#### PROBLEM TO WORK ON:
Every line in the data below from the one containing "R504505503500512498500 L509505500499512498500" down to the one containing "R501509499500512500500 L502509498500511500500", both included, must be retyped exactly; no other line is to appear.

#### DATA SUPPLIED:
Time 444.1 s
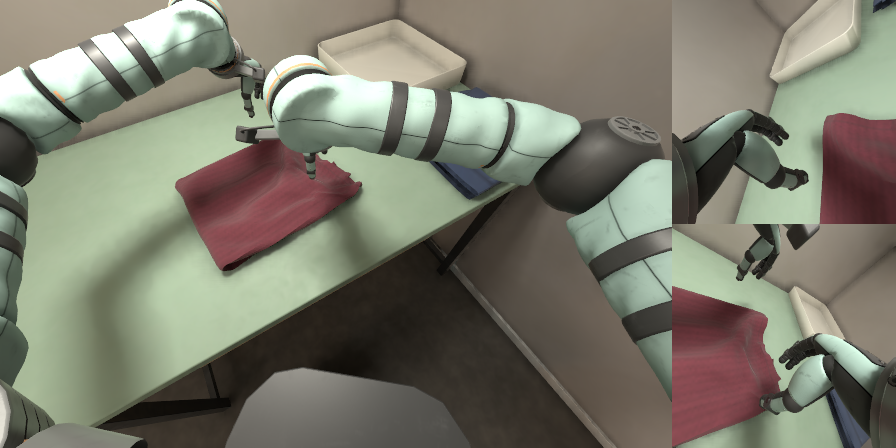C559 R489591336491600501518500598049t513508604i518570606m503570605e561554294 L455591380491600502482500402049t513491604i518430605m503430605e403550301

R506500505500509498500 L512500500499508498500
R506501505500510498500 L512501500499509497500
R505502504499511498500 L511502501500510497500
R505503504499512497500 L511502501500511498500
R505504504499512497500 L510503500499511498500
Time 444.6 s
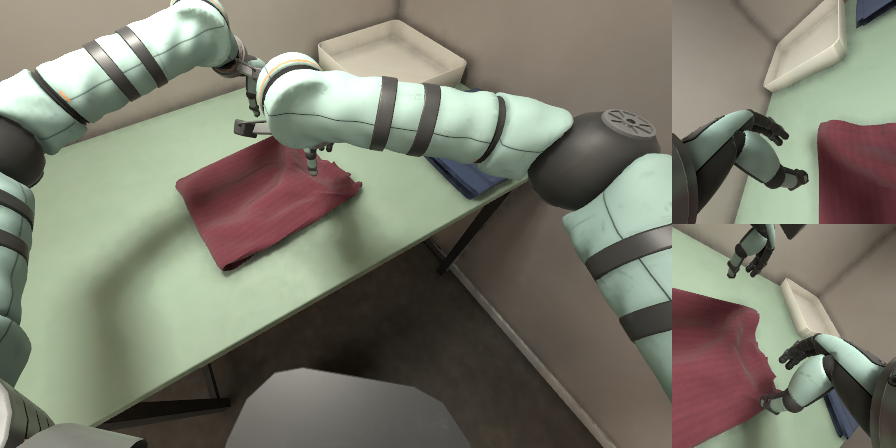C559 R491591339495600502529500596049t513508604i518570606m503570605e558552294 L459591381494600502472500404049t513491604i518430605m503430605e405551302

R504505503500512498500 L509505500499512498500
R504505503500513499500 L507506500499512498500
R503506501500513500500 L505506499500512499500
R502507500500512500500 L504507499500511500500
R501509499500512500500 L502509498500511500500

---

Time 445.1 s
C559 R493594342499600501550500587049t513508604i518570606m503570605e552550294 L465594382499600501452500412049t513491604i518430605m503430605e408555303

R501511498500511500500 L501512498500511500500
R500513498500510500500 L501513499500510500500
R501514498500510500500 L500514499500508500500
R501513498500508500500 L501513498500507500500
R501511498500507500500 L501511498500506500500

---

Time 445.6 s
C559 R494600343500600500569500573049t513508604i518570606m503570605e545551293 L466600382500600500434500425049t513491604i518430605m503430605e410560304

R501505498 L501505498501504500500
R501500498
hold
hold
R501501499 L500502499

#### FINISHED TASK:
R504505503500512498500 L509505500499512498500
R504505503500513499500 L507506500499512498500
R503506501500513500500 L505506499500512499500
R502507500500512500500 L504507499500511500500
R501509499500512500500 L502509498500511500500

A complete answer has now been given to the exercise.